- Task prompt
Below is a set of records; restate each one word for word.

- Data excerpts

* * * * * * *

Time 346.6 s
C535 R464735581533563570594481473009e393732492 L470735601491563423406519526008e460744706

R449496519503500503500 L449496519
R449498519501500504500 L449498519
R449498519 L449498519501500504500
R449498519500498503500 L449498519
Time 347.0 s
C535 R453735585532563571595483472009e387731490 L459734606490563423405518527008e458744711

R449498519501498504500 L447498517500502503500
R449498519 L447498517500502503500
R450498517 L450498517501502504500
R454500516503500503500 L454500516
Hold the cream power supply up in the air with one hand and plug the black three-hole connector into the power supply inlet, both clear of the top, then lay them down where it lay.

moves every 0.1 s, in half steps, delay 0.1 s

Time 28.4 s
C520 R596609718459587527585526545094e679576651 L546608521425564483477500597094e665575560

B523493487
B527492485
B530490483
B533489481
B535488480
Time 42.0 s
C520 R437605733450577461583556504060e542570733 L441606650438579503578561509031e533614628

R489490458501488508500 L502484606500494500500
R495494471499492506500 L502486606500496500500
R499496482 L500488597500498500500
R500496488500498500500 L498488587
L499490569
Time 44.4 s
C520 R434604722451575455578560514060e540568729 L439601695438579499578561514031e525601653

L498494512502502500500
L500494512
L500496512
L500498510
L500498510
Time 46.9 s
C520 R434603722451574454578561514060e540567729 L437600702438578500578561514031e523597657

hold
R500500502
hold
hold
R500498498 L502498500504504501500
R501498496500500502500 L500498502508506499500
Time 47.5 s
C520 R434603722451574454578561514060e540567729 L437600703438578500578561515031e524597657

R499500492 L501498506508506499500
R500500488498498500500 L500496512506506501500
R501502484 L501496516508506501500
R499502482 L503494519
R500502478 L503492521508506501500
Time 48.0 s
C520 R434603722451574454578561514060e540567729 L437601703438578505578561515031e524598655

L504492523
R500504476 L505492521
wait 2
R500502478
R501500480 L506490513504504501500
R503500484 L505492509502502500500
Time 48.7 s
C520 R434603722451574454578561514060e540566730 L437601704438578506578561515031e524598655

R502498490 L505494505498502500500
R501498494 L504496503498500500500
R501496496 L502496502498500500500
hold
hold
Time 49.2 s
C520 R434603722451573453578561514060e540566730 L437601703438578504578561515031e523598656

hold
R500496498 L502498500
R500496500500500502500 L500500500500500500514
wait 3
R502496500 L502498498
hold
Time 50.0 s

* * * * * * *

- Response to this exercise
Time 346.6 s
C535 R464735581533563570594481473009e393732492 L470735601491563423406519526008e460744706

R449496519503500503500 L449496519
R449498519501500504500 L449498519
R449498519 L449498519501500504500
R449498519500498503500 L449498519
Time 347.0 s
C535 R453735585532563571595483472009e387731490 L459734606490563423405518527008e458744711

R449498519501498504500 L447498517500502503500
R449498519 L447498517500502503500
R450498517 L450498517501502504500
R454500516503500503500 L454500516
Hold the cream power supply up in the air with one hand and plug the black three-hole connector into the power supply inlet, both clear of the top, then lay them down where it lay.

moves every 0.1 s, in half steps, delay 0.1 s

Time 28.4 s
C520 R596609718459587527585526545094e679576651 L546608521425564483477500597094e665575560

B523493487
B527492485
B530490483
B533489481
B535488480
Time 42.0 s
C520 R437605733450577461583556504060e542570733 L441606650438579503578561509031e533614628

R489490458501488508500 L502484606500494500500
R495494471499492506500 L502486606500496500500
R499496482 L500488597500498500500
R500496488500498500500 L498488587
L499490569
Time 44.4 s
C520 R434604722451575455578560514060e540568729 L439601695438579499578561514031e525601653

L498494512502502500500
L500494512
L500496512
L500498510
L500498510
Time 46.9 s
C520 R434603722451574454578561514060e540567729 L437600702438578500578561514031e523597657

hold
R500500502
hold
hold
R500498498 L502498500504504501500
R501498496500500502500 L500498502508506499500
Time 47.5 s
C520 R434603722451574454578561514060e540567729 L437600703438578500578561515031e524597657

R499500492 L501498506508506499500
R500500488498498500500 L500496512506506501500
R501502484 L501496516508506501500
R499502482 L503494519
R500502478 L503492521508506501500
Time 48.0 s
C520 R434603722451574454578561514060e540567729 L437601703438578505578561515031e524598655

L504492523
R500504476 L505492521
wait 2
R500502478
R501500480 L506490513504504501500
R503500484 L505492509502502500500
Time 48.7 s
C520 R434603722451574454578561514060e540566730 L437601704438578506578561515031e524598655

R502498490 L505494505498502500500
R501498494 L504496503498500500500
R501496496 L502496502498500500500
hold
hold
Time 49.2 s
C520 R434603722451573453578561514060e540566730 L437601703438578504578561515031e523598656

hold
R500496498 L502498500
R500496500500500502500 L500500500500500500514
wait 3
R502496500 L502498498
hold
Time 50.0 s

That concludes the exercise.